Iran is also constructing the 40-megawatt Iran Research Reactor (IR-40), a heavy water reactor which Iran claims is intended for the production of medical isotopes. But all of Iran’s requirements for these are satisfied by the Teheran reactor, and the IR-40 reactor would be out of proportion to Iran’s needs; it is, however, well suited for producing weapons grade plutonium. Iran has informed the IAEA that the IR-40 reactor will begin operating in late 2013.

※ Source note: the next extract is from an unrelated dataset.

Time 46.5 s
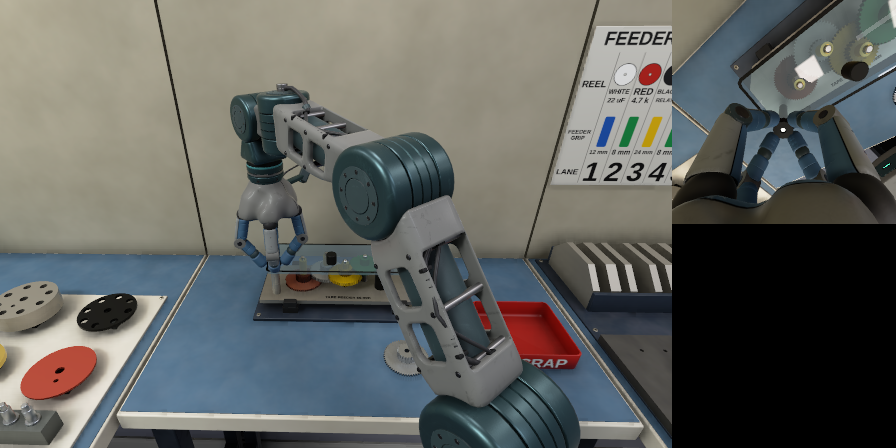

Ideally, currently imposed oil sanctions might have been employed six years ago, to forestall Iran’s progression to its current level, especially the leap to 20 percent enrichment, and the accumulation of vast stocks of LEU to serve as feed for higher enrichment. Even now, with oil sanctions by the EU, which accounted for 13% of Iran’s oil exports, still neither Iran’s #1 oil customer (the PRC), nor Iran’s #2 customer (India), are applying sanctions, and Iran’s #3 customer Japan has reduced oil imports from Iran by only about twenty percent.

Sanctions proponents believe that eventually the regime will realize that incrementally severe economic disruptions pose a threat to its stability, and ultimately its survival, and will thus induce a reversal on the nuclear issue. But relenting on enrichment may be perceived as a capitulation, and would not be in the mandate of Iranian negotiators unless specifically directed to do so by the Supreme Leader; otherwise any concessions would be treasonous.

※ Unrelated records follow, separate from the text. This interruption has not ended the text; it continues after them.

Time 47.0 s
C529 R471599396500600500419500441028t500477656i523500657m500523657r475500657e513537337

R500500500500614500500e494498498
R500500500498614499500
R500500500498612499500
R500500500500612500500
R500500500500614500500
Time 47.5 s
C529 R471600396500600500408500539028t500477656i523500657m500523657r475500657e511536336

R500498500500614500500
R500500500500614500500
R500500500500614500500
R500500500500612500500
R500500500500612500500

The current leadership does not believe that any military intervention – Israeli or US – will materialize, that it would cause only minor damage in the slim eventuality that it were to occur, that an attacker would incur exorbitant costs which deter such an attack in the first place, and that it would unite the Iranian people in support of the regime. The threat of military action, therefore, does not significantly figure in Iranian calculations as to whether to capitulate, or concede, or compromise on the nuclear program or not.

As for the Supreme Leader, he is not only a political figure but also the spiritual leader, and capitulation, or concession, to Western pressure could be interpreted as an unspeakable act of religious lapse of belief. Thus, the more extreme elements within the regime may be perceived to pose a more potent threat to the current leadership’s survival than the easily suppressed discontent due to sanctions. While Iran in many respects acts as a rational modern state, its government is after all a theocracy whose raison d’etre is that it differs from the governments of other states, and the IRGC provides it with the power base for domestic security, and the strategic force to deter or defeat any foreign attempts to derail the regime’s ideological agenda.

In 2013, if no substantive progress is made in negotiations military pre-emption will once again come to the fore.  2012 was marked by Israel’s declared intent to launch a strike against Iran’s nuclear facilities, as Iran was described as on the verge of a conceptual “zone of immunity”, meaning the task moving beyond Israel’s capabilities. Given stiff US resistance to an Israeli strike in 2012, it remains to be seen whether the US takes upon itself to guarantee its success as an allied venture, and when, if at all, this would materialize.

The crisis could be drawn out again if there is a verified slowing of Iran’s march towards increased capacities for weapons grade fissile materials, both HEU and plutonium.  Sanctions proponents believe that there is reason for guarded optimism that Iran will be more flexible as its leadership begins to accept that economic disruption caused by sanctions can lead to discontent increasingly threatening to regime stability, and to its survival. Skeptics, on the other hand, don’t believe that sanctions will have that kind of effect on the leadership’s nuclear decision-making, and that a diplomatic resolution of the crisis remains a long shot: Iran cannot permanently and verifiably give up higher levels of enrichment, because it will then not be able to produce weapons grade material for nuclear weapons, which is the driving force behind Iran’s decades-long nuclear effort, and insofar as this would be perceived as an act of capitulation, treasonous, and by implication an act of religious denial of faith; thus, capitulation or compromise constitute a greater existential threat to the leadership, and to the regime, than sanctions.